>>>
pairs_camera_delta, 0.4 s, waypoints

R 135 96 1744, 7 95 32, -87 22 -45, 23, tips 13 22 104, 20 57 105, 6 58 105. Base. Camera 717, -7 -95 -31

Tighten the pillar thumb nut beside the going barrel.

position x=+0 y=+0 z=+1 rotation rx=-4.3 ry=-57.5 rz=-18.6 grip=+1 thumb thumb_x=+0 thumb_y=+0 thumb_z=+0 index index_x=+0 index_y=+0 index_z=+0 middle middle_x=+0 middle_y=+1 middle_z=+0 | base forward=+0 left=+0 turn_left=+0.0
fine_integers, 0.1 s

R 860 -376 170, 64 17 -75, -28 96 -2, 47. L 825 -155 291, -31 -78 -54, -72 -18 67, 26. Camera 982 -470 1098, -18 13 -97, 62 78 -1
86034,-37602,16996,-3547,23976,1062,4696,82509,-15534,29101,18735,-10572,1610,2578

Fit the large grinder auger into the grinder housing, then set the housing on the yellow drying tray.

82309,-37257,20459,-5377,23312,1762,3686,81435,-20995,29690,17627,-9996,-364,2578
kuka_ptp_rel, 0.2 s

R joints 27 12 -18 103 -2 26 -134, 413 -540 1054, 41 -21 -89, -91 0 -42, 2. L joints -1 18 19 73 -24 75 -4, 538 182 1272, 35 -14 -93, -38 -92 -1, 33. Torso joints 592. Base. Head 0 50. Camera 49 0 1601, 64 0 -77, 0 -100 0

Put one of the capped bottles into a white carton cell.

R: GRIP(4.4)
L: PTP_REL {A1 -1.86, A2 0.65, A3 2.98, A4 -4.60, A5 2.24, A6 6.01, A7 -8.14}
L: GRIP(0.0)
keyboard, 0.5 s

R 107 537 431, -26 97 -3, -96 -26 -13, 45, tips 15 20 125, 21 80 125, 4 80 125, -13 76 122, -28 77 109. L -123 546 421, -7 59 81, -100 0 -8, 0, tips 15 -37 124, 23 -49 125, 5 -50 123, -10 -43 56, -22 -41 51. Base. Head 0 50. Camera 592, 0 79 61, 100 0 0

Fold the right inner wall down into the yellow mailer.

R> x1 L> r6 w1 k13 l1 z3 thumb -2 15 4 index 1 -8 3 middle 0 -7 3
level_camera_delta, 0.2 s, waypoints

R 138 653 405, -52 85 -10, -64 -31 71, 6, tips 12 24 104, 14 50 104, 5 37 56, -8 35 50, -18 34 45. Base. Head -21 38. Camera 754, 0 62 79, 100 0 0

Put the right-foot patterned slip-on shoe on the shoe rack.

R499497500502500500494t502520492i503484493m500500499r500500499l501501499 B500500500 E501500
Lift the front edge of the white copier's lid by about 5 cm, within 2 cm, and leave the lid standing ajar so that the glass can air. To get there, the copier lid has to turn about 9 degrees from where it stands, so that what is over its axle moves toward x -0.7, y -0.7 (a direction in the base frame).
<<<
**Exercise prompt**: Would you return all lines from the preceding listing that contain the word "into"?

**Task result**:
Fit the large grinder auger into the grinder housing, then set the housing on the yellow drying tray.
Put one of the capped bottles into a white carton cell.
Fold the right inner wall down into the yellow mailer.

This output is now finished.